Morton prallte mit einem Schreckensschrei zurück und riß automatisch die Waffe hoch. Ein Schuß löste sich. Der Knall klang in der kalten, klaren Luft sonderbar dünn und verloren, und der Rückstoß ließ Kapitän Morton auf dem spiegelglatten Eis endgültig die Balance verlieren. Er stürzte, rollte sich blitzschnell herum und versuchte seine Pistole auf den Bären zu richten.

Aber auch das riesige Tier war stehengeblieben, wenn auch offensichtlich mehr aus Überraschung denn aus Schrecken. Sein gewaltiger zottiger Schädel pendelte unschlüssig hin und her, und der Blick aus riesigen Augen, in denen eine beunruhigende Schläue glitzerte, tastete abwechselnd Morton, Browning und den neu aufgetauchten Gegner ab.

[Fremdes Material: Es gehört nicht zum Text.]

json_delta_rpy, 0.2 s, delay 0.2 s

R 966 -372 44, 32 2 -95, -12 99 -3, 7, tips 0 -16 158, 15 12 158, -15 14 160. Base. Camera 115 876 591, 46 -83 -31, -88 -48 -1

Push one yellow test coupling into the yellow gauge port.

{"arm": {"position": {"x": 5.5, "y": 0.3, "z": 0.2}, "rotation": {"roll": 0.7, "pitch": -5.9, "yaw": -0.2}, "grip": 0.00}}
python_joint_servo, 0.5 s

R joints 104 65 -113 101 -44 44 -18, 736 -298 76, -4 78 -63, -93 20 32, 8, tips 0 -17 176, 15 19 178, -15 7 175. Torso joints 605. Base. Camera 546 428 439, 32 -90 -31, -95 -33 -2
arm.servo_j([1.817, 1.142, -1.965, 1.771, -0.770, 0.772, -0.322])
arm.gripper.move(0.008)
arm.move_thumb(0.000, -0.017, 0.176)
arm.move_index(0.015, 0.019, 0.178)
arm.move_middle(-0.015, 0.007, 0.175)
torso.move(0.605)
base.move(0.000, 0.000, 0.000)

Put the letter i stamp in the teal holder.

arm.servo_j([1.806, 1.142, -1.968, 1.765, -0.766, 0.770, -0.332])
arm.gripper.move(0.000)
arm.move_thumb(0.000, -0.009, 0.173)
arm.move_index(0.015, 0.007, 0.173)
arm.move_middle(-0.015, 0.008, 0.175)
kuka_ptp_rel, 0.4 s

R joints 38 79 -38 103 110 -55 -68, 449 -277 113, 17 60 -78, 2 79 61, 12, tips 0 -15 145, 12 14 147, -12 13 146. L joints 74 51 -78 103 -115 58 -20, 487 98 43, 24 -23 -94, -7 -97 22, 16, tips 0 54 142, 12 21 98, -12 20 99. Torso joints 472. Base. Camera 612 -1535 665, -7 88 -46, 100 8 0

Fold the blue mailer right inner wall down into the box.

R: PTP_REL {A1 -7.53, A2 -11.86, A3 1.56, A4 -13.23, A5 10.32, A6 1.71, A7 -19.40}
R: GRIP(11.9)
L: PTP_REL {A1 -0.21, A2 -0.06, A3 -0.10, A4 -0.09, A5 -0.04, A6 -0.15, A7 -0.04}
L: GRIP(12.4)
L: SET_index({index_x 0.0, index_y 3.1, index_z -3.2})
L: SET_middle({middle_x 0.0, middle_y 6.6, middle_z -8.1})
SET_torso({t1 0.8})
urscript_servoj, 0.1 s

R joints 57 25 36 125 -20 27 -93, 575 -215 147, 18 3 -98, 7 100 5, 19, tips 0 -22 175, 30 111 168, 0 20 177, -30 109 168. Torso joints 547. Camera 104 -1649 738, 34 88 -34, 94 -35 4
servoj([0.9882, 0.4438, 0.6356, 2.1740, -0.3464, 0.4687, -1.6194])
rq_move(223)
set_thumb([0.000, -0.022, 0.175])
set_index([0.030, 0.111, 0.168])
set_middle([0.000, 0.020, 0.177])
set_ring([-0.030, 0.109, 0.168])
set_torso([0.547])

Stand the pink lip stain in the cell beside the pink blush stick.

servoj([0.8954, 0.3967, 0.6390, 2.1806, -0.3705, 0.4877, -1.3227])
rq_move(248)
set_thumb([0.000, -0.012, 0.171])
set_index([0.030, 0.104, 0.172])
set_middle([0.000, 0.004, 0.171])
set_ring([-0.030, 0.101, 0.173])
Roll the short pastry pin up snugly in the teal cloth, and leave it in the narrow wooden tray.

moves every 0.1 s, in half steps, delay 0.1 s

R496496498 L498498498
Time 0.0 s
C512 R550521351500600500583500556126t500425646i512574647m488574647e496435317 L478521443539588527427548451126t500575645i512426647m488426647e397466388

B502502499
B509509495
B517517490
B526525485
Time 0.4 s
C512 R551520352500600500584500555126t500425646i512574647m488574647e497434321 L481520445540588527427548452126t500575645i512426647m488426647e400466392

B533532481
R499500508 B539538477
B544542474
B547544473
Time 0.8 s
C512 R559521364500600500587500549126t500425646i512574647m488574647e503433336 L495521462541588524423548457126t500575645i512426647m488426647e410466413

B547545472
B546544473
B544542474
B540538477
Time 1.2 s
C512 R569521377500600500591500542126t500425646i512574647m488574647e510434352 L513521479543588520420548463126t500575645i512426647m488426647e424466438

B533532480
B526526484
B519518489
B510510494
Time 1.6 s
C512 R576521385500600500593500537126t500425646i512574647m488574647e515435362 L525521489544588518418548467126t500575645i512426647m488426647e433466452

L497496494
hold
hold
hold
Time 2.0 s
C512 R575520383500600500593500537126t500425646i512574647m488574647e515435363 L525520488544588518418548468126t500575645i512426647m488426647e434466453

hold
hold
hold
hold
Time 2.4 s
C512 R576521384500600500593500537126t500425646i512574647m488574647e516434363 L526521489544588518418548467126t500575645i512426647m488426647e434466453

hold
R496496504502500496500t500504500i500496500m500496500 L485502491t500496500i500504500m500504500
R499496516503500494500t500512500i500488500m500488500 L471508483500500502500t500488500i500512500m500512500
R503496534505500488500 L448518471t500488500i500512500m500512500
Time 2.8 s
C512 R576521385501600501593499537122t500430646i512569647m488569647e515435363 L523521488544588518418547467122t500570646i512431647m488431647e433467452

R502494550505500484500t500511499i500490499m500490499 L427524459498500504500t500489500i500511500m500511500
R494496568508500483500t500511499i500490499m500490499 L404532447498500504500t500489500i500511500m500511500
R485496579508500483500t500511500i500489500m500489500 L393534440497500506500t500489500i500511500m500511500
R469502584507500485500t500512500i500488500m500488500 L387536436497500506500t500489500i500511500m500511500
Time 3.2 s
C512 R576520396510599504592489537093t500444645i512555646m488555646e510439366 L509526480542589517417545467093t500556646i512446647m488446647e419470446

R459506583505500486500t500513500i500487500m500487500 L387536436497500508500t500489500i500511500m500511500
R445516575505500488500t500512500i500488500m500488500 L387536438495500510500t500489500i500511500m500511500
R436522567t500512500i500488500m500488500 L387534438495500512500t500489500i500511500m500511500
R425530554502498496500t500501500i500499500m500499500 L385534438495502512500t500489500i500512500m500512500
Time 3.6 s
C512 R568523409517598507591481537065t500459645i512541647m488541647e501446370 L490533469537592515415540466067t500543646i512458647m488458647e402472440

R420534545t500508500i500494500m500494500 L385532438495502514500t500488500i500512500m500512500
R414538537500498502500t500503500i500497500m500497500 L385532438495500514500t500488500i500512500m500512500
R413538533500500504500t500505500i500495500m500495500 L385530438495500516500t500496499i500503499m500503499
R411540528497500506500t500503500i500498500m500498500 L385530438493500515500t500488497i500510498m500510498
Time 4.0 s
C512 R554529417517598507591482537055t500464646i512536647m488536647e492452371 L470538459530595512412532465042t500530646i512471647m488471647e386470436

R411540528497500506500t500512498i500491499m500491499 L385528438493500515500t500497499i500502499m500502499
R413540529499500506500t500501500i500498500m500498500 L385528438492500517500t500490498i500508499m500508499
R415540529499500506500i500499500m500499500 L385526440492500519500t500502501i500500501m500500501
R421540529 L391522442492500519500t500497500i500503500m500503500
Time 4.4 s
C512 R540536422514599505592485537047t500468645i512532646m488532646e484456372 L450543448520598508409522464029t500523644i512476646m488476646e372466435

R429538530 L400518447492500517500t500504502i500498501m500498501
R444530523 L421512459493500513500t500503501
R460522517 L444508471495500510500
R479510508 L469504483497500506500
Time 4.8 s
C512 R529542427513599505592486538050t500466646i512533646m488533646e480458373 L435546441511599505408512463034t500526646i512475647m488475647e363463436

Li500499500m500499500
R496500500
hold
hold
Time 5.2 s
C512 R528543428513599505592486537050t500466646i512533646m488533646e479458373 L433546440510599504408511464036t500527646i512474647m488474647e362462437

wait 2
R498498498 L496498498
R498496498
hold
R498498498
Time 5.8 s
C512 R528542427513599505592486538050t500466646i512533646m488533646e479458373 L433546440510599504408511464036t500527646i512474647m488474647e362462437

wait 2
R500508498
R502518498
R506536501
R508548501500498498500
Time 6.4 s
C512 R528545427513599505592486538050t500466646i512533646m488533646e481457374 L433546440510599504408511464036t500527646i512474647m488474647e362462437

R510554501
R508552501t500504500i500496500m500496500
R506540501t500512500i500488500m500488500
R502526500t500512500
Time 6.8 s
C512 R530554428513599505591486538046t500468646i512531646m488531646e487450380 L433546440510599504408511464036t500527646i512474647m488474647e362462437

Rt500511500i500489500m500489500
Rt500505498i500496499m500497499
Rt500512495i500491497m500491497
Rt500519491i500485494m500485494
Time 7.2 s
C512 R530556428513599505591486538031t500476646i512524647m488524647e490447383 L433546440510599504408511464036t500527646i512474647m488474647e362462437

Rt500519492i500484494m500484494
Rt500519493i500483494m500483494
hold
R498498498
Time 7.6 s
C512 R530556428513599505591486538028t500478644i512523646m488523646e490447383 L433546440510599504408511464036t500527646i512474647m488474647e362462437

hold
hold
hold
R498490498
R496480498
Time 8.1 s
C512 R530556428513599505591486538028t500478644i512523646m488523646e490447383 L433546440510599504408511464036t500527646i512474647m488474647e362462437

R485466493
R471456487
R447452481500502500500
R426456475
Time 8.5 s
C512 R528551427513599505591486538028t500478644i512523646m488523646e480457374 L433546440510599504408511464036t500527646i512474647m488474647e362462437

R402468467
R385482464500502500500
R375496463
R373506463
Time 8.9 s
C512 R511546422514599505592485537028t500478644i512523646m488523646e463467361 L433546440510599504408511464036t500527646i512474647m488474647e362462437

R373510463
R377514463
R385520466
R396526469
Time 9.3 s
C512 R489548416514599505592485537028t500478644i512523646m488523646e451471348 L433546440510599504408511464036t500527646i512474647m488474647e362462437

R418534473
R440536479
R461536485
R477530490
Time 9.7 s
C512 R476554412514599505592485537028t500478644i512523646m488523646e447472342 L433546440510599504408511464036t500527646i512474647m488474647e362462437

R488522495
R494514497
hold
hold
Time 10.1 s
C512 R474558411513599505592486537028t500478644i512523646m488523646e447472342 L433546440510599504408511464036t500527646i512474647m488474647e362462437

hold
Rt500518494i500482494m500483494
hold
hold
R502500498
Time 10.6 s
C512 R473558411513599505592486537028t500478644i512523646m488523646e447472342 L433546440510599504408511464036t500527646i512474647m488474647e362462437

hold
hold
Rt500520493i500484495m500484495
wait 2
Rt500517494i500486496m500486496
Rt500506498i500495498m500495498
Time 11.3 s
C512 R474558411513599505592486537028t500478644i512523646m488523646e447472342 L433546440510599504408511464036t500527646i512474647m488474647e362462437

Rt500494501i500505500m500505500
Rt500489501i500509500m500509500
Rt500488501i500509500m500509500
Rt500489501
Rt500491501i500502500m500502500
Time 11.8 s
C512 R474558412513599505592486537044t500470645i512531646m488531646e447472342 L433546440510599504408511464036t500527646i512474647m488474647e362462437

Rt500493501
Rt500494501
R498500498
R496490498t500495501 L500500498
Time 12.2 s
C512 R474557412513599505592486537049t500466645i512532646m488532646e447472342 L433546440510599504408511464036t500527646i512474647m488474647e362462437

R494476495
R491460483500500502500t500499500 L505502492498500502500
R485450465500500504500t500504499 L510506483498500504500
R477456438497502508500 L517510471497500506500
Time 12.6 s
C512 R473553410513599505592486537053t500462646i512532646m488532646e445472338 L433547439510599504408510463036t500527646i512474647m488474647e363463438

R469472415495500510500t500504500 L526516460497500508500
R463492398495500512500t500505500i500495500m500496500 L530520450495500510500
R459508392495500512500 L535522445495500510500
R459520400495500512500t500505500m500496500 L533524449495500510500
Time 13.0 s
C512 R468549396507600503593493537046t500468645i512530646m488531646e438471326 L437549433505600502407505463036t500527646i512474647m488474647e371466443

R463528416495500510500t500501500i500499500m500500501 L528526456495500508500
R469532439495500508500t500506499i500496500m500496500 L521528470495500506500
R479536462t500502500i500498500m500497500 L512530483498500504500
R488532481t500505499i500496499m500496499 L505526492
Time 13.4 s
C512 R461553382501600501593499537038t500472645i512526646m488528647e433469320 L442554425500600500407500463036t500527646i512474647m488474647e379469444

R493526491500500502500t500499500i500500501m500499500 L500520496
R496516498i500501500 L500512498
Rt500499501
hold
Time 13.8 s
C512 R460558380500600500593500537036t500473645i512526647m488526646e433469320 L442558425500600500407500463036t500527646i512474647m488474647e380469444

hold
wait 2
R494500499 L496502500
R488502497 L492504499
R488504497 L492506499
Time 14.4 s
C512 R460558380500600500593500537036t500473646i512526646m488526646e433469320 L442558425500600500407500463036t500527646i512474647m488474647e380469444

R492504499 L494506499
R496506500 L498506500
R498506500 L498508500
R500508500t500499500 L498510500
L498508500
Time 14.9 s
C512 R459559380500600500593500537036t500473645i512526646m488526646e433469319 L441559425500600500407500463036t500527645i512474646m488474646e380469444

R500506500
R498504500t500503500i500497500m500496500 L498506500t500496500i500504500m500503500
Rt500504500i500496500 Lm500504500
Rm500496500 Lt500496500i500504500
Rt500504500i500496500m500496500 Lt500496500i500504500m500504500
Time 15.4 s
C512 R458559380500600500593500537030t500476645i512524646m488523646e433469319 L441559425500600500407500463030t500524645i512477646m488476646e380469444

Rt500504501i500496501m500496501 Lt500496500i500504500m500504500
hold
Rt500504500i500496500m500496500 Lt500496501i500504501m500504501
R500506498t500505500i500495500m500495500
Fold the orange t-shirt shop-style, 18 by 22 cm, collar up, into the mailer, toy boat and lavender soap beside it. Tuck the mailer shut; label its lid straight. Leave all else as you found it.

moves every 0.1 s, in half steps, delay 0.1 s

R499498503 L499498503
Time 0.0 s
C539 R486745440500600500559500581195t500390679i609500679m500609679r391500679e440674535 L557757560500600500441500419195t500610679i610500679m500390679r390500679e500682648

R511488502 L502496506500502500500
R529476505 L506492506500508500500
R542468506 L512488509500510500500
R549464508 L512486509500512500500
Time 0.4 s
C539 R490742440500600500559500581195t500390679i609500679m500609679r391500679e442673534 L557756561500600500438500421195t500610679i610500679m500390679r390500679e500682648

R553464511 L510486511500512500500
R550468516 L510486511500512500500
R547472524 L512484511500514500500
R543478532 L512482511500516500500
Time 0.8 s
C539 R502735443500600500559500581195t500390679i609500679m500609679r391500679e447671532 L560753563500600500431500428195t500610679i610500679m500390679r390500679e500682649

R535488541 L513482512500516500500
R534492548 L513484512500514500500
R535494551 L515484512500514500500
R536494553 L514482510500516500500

Auch Morton wandte den Kopf. Er sah erst jetzt, was es gewesen war, das ihn und Dr. Browning — zumindest für den Moment — vor einem unrühmlichen Ende im Magen dieses gewaltigen Bären bewahrt hatte: ein Hundeschlittengespann. Aber es war nicht irgendein Gespann. Morton verstand nicht viel von Hunden, und schon gar nicht von Schlittenhunden, aber selbst ihm war klar, daß ein schneeweißer Husky schon etwas Besonderes sein mußte. Und vor den flachen, ganz aus Bast und Weidenzweigen gefertigten Schlitten waren gleich acht weiße Schlittenhunde gespannt. Und so ungewöhnlich wie die Tiere und das Gefährt, das sie hinter sich herzerrten, waren auch die beiden Männer auf dem Schlitten.

Morton hätte sich kaum einen größeren Gegensatz als diese beiden vorstellen können. Der eine war ein Riese; ein Koloß von derartiger Statur und Schulterbreite, daß er schon beinahe mißgestaltet wirkte, mit schwarzem, kurzgeschnittenem Haar, das glänzte, als wäre es eingefettet, und den halb mongolischen, halb indianischen Gesichtszügen eines Eskimos. Der andere war ein Mann von normaler Statur, aber neben dem Eskimo wirkte er wie ein Zwerg. Und trotzdem war etwas an ihm, das beinahe sofort Mortons Aufmerksamkeit weckte. Auch wenn er nicht gleich sagen konnte, warum. Trotz der beißenden Kälte trug der Mann nur khakifarbene Hosen und eine hüftlange, an den Rändern ausgefranste Lederjacke, die von einem breiten Gürtel zusammengehalten wurde. Auf seinem Kopf saß ein brauner Hut, der aussah, als wäre er mit seinem Besitzer schon mindestens dreimal um den Globus gereist.

Aber es war nicht seine Kleidung, die Morton für einen Moment sogar die Gefahr vergessen ließ, in der er sich befand, sondern irgend etwas an dem Mann selbst. Er gehörte zu jenen Menschen, die man nur einmal zu sehen brauchte, um sie nie wieder zu vergessen.

Ein tiefes Knurren erinnerte Morton nachhaltig daran, daß der Anblick des Mannes mit dem Filzhut und seines hünenhaften Begleiters unter Umständen nicht nur das Erstaunlichste, sondern auch das Letzte sein konnte, was er in seinem Leben zu Gesicht bekam. Hastig rappelte er sich auf, ergriff seine Pistole wieder mit beiden Händen und wich rasch ein paar Schritte über das Eis zurück, bis er das Flußufer erreicht und festen Stand gefunden hatte. Dann hob er die Waffe, hielt sie mit ausgestreckten Armen und zielte sorgfältig. Der Ko-diakbär war ein Gigant, selbst für ein Wesen seiner Gattung. Wenn er mit dieser Spielzeugpistole überhaupt eine Chance hatte, ihn ernsthaft zu verwunden, dann nur, wenn er sehr genau traf, und das beim ersten Schuß.